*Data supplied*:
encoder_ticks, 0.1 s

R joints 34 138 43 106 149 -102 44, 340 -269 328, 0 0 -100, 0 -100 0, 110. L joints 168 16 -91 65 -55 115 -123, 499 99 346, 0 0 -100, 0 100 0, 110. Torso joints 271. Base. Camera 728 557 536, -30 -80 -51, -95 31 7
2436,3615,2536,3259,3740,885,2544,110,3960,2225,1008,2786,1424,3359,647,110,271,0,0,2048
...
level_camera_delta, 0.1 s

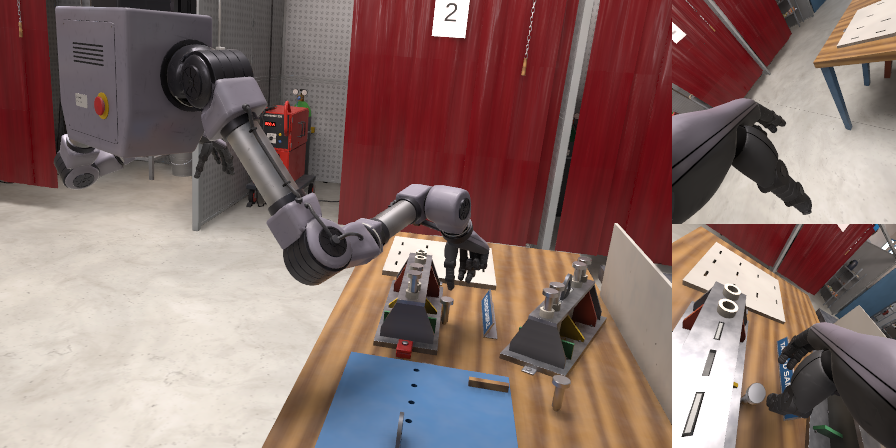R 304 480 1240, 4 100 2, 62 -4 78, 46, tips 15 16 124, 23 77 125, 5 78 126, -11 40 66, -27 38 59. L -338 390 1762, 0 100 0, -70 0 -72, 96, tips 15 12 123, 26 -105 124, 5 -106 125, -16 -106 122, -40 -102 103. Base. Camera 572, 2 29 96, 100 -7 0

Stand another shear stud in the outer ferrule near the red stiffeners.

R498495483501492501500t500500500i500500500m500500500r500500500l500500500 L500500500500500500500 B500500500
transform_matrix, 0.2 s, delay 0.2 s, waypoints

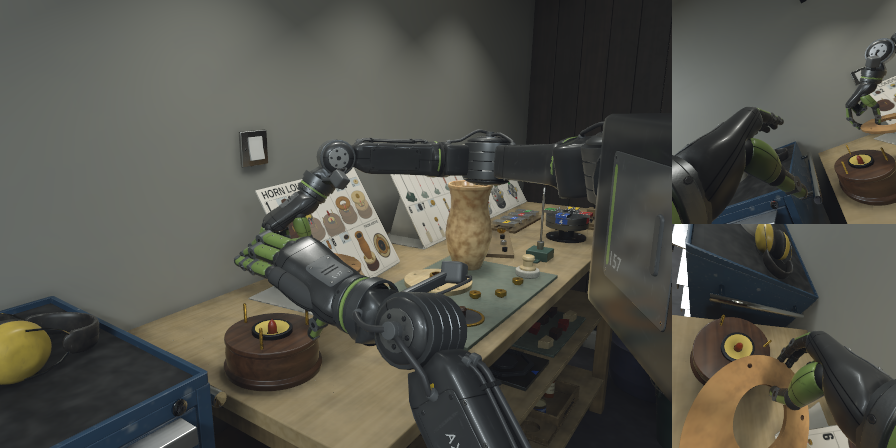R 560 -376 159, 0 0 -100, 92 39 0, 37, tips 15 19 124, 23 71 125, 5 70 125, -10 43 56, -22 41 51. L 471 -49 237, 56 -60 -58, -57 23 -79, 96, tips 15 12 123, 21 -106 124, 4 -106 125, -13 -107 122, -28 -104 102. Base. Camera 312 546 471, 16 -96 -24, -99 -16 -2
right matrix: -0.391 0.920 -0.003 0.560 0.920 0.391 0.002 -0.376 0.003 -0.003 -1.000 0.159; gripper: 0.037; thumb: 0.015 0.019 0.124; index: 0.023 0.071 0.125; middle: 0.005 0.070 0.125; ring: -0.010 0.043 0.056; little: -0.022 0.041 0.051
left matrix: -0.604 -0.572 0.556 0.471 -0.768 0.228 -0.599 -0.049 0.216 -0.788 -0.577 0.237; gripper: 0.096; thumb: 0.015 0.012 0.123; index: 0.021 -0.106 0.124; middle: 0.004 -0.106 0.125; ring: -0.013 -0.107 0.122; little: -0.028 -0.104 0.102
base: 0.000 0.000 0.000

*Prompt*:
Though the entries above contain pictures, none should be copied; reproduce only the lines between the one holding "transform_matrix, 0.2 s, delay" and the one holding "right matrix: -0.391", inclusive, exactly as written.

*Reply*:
transform_matrix, 0.2 s, delay 0.2 s, waypoints

R 560 -376 159, 0 0 -100, 92 39 0, 37, tips 15 19 124, 23 71 125, 5 70 125, -10 43 56, -22 41 51. L 471 -49 237, 56 -60 -58, -57 23 -79, 96, tips 15 12 123, 21 -106 124, 4 -106 125, -13 -107 122, -28 -104 102. Base. Camera 312 546 471, 16 -96 -24, -99 -16 -2
right matrix: -0.391 0.920 -0.003 0.560 0.920 0.391 0.002 -0.376 0.003 -0.003 -1.000 0.159; gripper: 0.037; thumb: 0.015 0.019 0.124; index: 0.023 0.071 0.125; middle: 0.005 0.070 0.125; ring: -0.010 0.043 0.056; little: -0.022 0.041 0.051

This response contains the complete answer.